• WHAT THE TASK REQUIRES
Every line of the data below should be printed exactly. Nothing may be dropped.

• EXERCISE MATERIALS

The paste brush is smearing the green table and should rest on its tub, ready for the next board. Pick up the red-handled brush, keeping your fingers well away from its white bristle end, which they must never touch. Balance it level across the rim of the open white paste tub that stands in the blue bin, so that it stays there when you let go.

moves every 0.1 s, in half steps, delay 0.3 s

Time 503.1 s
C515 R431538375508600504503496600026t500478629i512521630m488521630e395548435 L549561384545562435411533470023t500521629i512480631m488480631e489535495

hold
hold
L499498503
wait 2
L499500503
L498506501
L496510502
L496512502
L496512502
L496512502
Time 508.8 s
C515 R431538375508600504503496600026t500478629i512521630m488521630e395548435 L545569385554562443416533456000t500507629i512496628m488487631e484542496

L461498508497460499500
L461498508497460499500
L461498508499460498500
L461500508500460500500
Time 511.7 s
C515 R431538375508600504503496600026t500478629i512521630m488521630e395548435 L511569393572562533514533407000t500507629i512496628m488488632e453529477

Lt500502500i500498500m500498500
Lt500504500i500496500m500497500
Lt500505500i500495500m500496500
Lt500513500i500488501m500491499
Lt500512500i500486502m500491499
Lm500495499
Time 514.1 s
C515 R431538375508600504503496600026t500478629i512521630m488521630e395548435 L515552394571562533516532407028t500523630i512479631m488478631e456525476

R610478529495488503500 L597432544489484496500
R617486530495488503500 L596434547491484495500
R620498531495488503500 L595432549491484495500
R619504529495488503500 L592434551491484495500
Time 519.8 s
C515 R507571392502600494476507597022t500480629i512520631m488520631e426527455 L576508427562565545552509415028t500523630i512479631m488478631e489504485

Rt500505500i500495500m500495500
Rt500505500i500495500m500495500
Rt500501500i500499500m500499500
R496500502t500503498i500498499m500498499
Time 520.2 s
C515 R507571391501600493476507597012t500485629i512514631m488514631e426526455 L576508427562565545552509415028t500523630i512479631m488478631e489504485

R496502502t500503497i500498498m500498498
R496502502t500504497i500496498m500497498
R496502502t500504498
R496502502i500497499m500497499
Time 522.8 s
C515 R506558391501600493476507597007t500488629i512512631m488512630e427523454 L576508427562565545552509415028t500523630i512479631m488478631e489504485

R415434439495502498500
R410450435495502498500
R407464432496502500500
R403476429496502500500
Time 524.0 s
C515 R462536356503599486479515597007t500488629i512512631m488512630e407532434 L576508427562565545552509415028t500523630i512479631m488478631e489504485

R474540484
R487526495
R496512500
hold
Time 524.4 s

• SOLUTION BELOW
The paste brush is smearing the green table and should rest on its tub, ready for the next board. Pick up the red-handled brush, keeping your fingers well away from its white bristle end, which they must never touch. Balance it level across the rim of the open white paste tub that stands in the blue bin, so that it stays there when you let go.

moves every 0.1 s, in half steps, delay 0.3 s

Time 503.1 s
C515 R431538375508600504503496600026t500478629i512521630m488521630e395548435 L549561384545562435411533470023t500521629i512480631m488480631e489535495

hold
hold
L499498503
wait 2
L499500503
L498506501
L496510502
L496512502
L496512502
L496512502
Time 508.8 s
C515 R431538375508600504503496600026t500478629i512521630m488521630e395548435 L545569385554562443416533456000t500507629i512496628m488487631e484542496

L461498508497460499500
L461498508497460499500
L461498508499460498500
L461500508500460500500
Time 511.7 s
C515 R431538375508600504503496600026t500478629i512521630m488521630e395548435 L511569393572562533514533407000t500507629i512496628m488488632e453529477

Lt500502500i500498500m500498500
Lt500504500i500496500m500497500
Lt500505500i500495500m500496500
Lt500513500i500488501m500491499
Lt500512500i500486502m500491499
Lm500495499
Time 514.1 s
C515 R431538375508600504503496600026t500478629i512521630m488521630e395548435 L515552394571562533516532407028t500523630i512479631m488478631e456525476

R610478529495488503500 L597432544489484496500
R617486530495488503500 L596434547491484495500
R620498531495488503500 L595432549491484495500
R619504529495488503500 L592434551491484495500
Time 519.8 s
C515 R507571392502600494476507597022t500480629i512520631m488520631e426527455 L576508427562565545552509415028t500523630i512479631m488478631e489504485

Rt500505500i500495500m500495500
Rt500505500i500495500m500495500
Rt500501500i500499500m500499500
R496500502t500503498i500498499m500498499
Time 520.2 s
C515 R507571391501600493476507597012t500485629i512514631m488514631e426526455 L576508427562565545552509415028t500523630i512479631m488478631e489504485

R496502502t500503497i500498498m500498498
R496502502t500504497i500496498m500497498
R496502502t500504498
R496502502i500497499m500497499
Time 522.8 s
C515 R506558391501600493476507597007t500488629i512512631m488512630e427523454 L576508427562565545552509415028t500523630i512479631m488478631e489504485

R415434439495502498500
R410450435495502498500
R407464432496502500500
R403476429496502500500
Time 524.0 s
C515 R462536356503599486479515597007t500488629i512512631m488512630e407532434 L576508427562565545552509415028t500523630i512479631m488478631e489504485

R474540484
R487526495
R496512500
hold
Time 524.4 s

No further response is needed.